Going beyond words to reconciliation’s heart

By 
  • January 21, 2023

Boring, pro-forma, rote recitations of land acknowledgements before every school board meeting, at the start of every school day and at every event just annoy Arriane Chua. 

So the Halton Catholic District School Board student trustee has done something about it.

At the Dec. 20 HCDSB school board meeting, Chua — a Grade 11 student at St. Francis Xavier Catholic Secondary Student in Milton, Ont. — managed to persuade her board to adopt a program to ensure its land acknowledgements are grounded in a solid grasp of history and aimed at the heart of reconciliation.

“It’s to make sure that people understand that a land acknowledgement is not just a check-box item,” she said.

Chua’s motion sets up training for school chaplaincy leaders, who generally present land acknowledgements as part of morning prayers. Trustees and senior board administrators will also receive training from the HCDSB Indigenous education advisor, Sherry Saevil, in the significance of land acknowledgements and ways of making the statements more meaningful.

“I applaud her for that,” said Concordia University theology professor Christine Jamieson. “We need to move to a much deeper acknowledgement than just words.”

Jamieson is a member of the Nlaka’pamux Nation Tribal Council in the Fraser Canyon who teaches Christian ethics and Indigenous spirituality at the Montreal university. She believes fine tuning land acknowledgements is important for Canadians and important for Christians.

“I’ve been in places where they’ve had land acknowledgements and people have been annoyed by this. They say ‘Oh, here we go again with this land acknowledgment. Why do we have to have this everywhere?’ ” said Jamieson. “Whether it brings up negative reactions or positive reactions, it brings to mind — you use that word anamnesis — it brings to mind something from our past, a memory, a recalling or remembrance in a sense, that this land we’re standing on was here long before we came here, and it was inhabited by people long before we came here, long before European settlers came here.”

Chua’s motion came to the board with the overwhelming support of students, thanks to her persistent campaigning. The 80-person HCDSB student senate voted 95 per cent in favour of the motion. The student politician has since been talking to student trustees at both Catholic and public boards across the province. She hopes to see similar motions come before boards province-wide. She has also taken her campaign to municipal politicians in Milton.

Chua is hoping to hear land acknowledgements creatively interpreted and adjusted to fit the occasion. She understood that land acknowledgements should not be bureaucratic exercises after speaking with Mississaugas of the new Credit First Nation Chief Stacey LaForme.

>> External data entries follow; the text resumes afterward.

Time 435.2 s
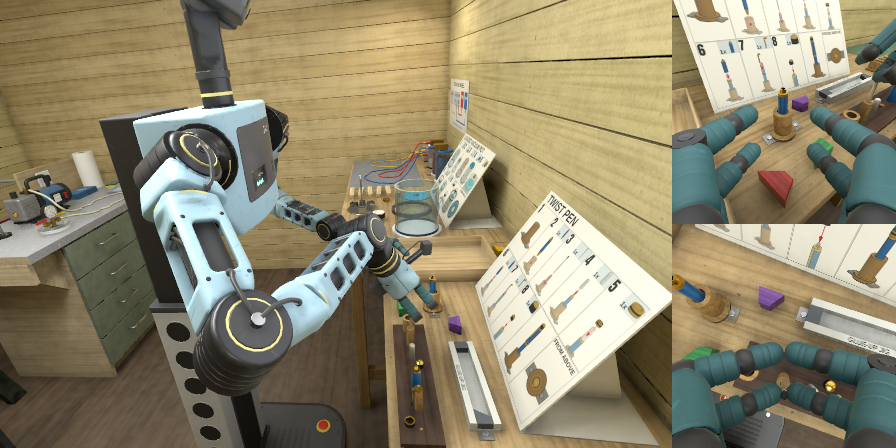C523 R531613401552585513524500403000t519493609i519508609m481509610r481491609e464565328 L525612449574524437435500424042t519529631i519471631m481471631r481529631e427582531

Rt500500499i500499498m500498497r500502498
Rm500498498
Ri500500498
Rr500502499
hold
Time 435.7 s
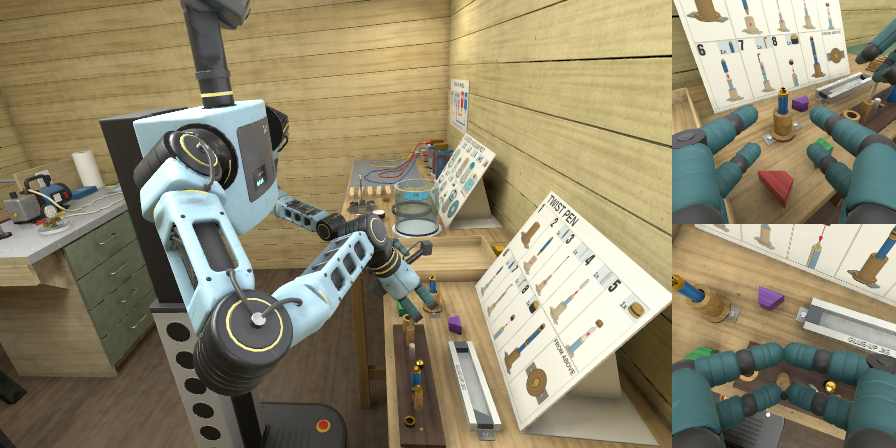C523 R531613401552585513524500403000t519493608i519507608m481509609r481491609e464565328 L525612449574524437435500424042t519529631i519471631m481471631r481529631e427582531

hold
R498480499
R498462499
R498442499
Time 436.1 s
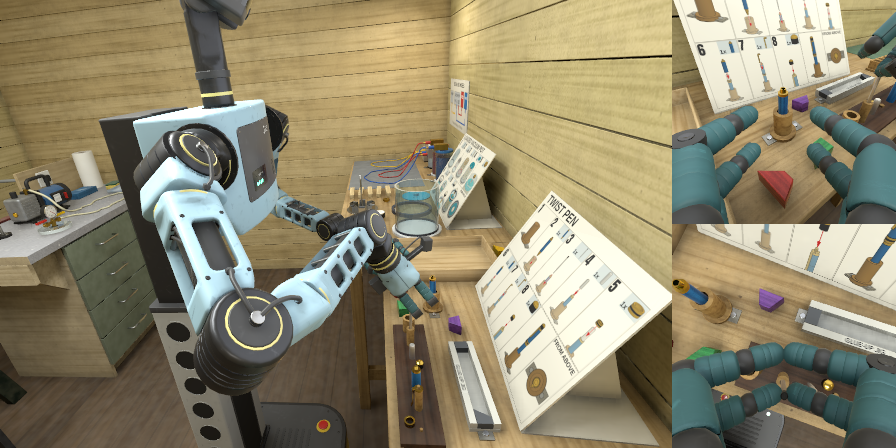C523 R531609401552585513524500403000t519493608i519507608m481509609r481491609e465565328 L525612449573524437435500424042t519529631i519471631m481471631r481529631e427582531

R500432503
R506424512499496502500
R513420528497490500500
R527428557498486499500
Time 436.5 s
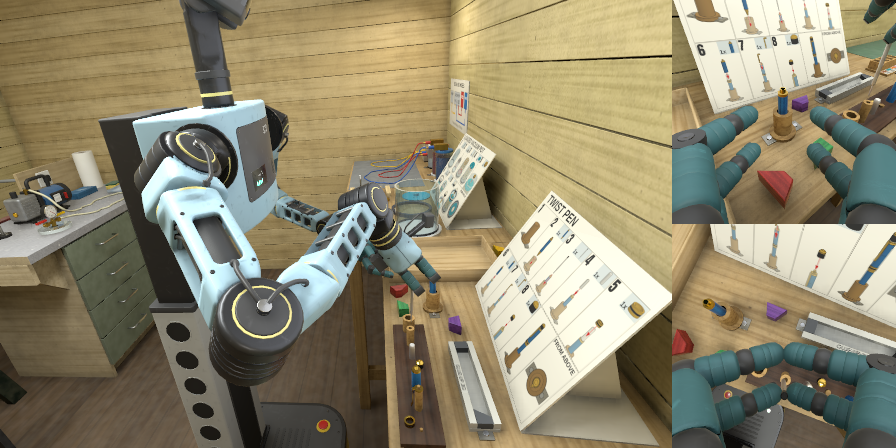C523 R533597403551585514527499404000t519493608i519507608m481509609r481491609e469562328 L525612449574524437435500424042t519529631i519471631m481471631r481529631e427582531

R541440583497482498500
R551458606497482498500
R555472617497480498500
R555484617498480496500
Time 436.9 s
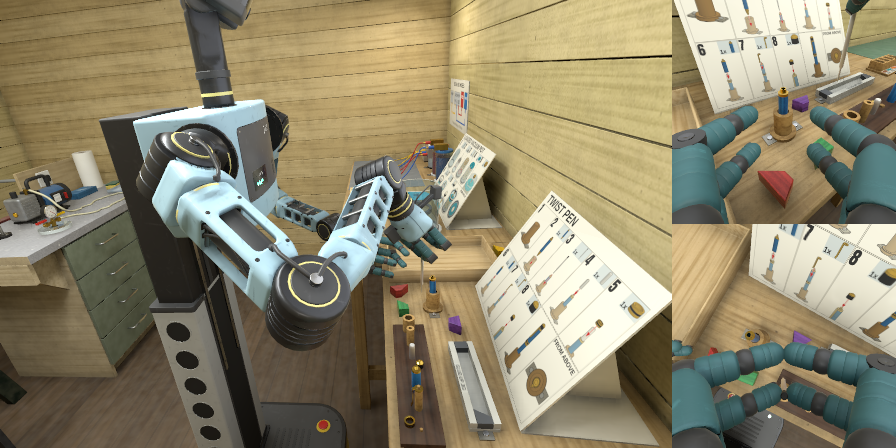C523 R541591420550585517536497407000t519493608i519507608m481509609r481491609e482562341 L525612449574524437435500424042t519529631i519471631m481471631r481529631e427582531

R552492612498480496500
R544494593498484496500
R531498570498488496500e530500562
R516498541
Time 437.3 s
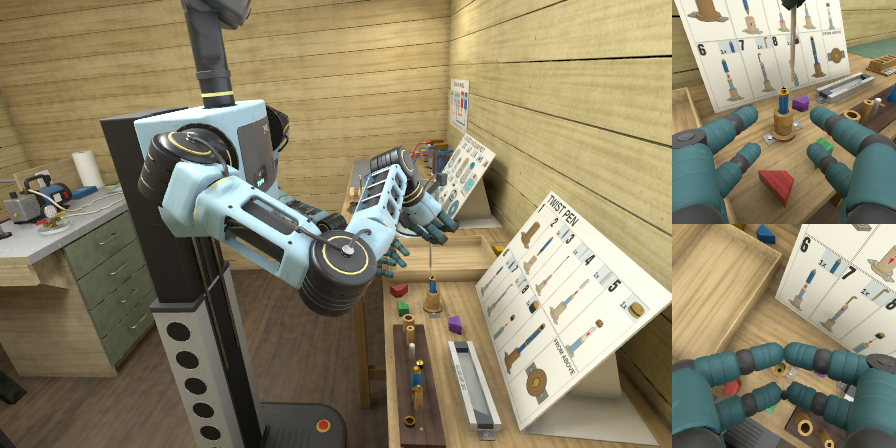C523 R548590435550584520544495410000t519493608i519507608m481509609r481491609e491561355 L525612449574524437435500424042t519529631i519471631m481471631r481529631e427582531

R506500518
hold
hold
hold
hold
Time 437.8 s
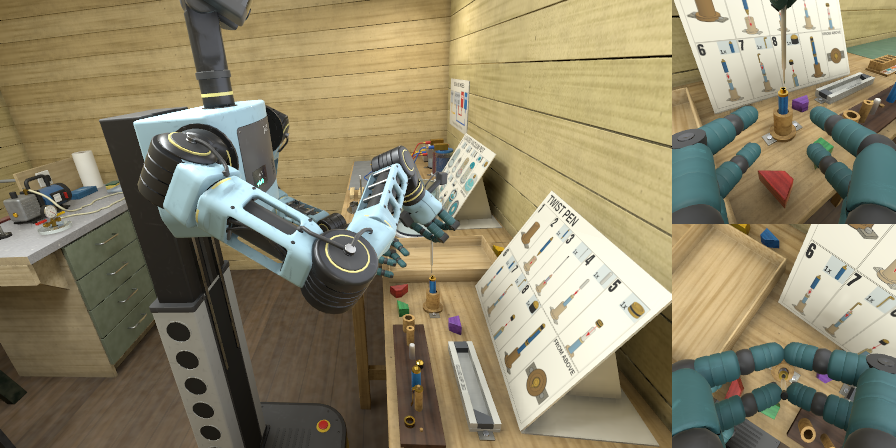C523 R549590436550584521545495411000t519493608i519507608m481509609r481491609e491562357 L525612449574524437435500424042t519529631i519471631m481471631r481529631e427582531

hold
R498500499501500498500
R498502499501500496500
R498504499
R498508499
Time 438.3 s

“We should be expanding more and they (land acknowledgements) should be changing every day. Our lands are changing every day, so why isn’t our land acknowledgement?”

The land acknowledgement should ground students in their own Canadian history, Chua said.

“What land are you learning on? What land do you live on?” she asks. “I want our students and staff to be responsible for reconciliation.”

Though not specifically asked for in the 94 Calls to Action of the Truth and Reconciliation Commission of Canada’s 2015 final report, land acknowledgements have blossomed since then as a gesture of reconciliation.

“It’s about relationship — first of all acknowledging and honouring the relationship of the Indigenous peoples to the land,” Jamieson said. “The land for them is a being. They are already in relationship with it in the same way they’re in relationship with other beings and other human beings. So, there’s something very sacred and very valuable about land and acknowledging land and acknowledging our relationship to land.”

But it isn’t just about Indigenous spirituality and culture, the theologian said. Spelling out our relationship to the land is also important for Christians in an era of climate change and ecological degradation.

“We’re living in a time now when we’re seeing a lot of destruction because of our relationship to land — our non-relationship, really,” she said.